Certo, dici, il tempo non è galantuosmo. Dieci minuti prima sei lì a sfogliare il foto album delle memorabilia rock di David Paich, sorpreso appena trentenne nell’atto di sollevare uno dei tanti Grammy award guadagnati in carriera insieme ai suoi Toto, poi si spengono le luci dell’ ippodromo di Capannelle e te lo ritrovi in carne e ossa sul palcoscenico.

Certo la silhouette non è più quella e il frac con cilindro d’ordinanza lo rendono più simile a una versione extra large del cappellaio matto di Alice nel paese delle meraviglie, ma quando si siede dietro l’enorme pianoforte, beh ci si può ancora divertire. Anche perché i «soci» di David, gente come Nathan East, il bassista che alla fine delle due ore di concerto fotografa all’impazzata i quattromila presenti, il batterista Simon Philips e soprattutto il chitarrista Steve Lukather, sono parte integrante dalla storia del rock, suonando (sono turnisti di prestigio) in molti dischi storici fra 70 e 80. Insomma, il loro mestiere lo sanno fare. E alla grande.

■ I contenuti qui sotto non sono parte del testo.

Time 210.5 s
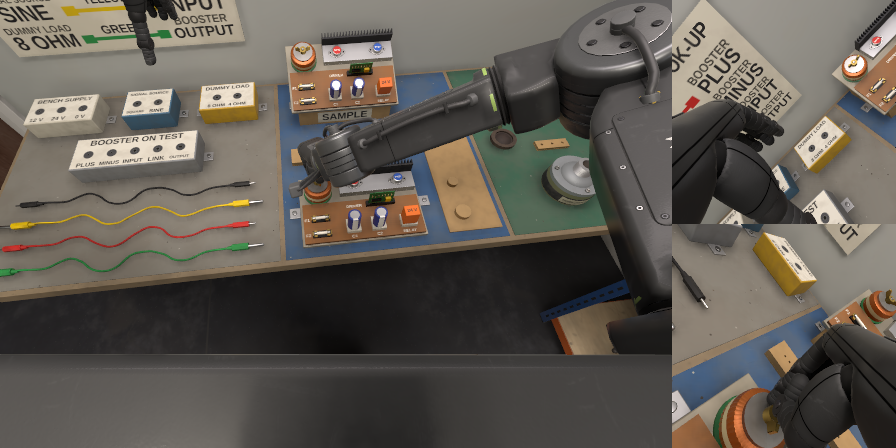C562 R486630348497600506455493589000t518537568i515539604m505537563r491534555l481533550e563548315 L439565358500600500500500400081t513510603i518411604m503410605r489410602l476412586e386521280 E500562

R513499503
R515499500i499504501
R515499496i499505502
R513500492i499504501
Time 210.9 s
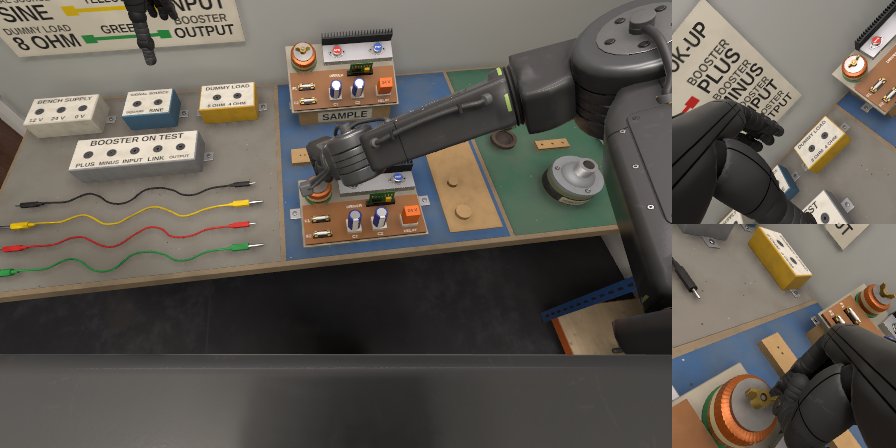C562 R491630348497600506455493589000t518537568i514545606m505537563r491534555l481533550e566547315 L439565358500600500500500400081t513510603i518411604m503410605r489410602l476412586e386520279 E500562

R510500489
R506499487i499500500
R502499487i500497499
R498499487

Il breve tour (Milano, Roma e ieri chiusura a Padova), celebra i 35 anni di carriera festeggiati nell’ambito della kermesse capitolina di PostePay Rock in Roma, a suon di classici alternati (a pochi) brani più recenti. Un repertorio – va detto – che ruota su livelli di eccellenza soprattutto sui primi album da dove attingono in abbondanza. In scaletta dal primo lavoro c’è Hold the Line (ma non il gioiellino George Porgy con la voce soul della pupilla di Quincy Jones, Patti Austin, peccato), e poi Hydra, tratto dall’omonimo concept tra progressive e pop barocco e da Toto IV, il loro quarto e più fortunato album, Rosanna e Africa. Sono classici da fm, circoscritti negli anni 80, a cui la band non ha saputo dare degno seguito. Ma sono canzoni che bastano per proporsi in un adrenalinico live set.

Alla voce, basco schiacciato in testa, è tornato Joseph Williams (figlio del compositore John), non al livello del primo e insuperato Bobby Kimball, ma capace di toccare le note alte dei pezzi più frenetici, come White Sister o la minore Better world. E se nelle tracce più recenti l’ispirazione latita, a coprire tutto ecco i lunghi assoli di Lukather le svisate al basso di Nathan East o il drumming esplosivo – magari poco alla moda è un po’ baraccone a tratti – di Simon Philips. Non li lasciano andare dopo 120 minuti sul palco. E loro tornano, ligi al dovere. Gli si perdona anche una versione sottotono della ballad 99, forse il loro capolavoro. Rock in Roma non si ferma, martedì 25 i Korn e a luglio in sequenza fra gli altri propone: Iggy Pop (4), Rammstein (9), Bruce Springsteen (11), Mark Knopfler (13), Smashing Pumpkins (14), Atom For Peace (16), Deep Purple (22), Neil Young & Crazy Horse (26), Sigur Ros (28), Blur (29).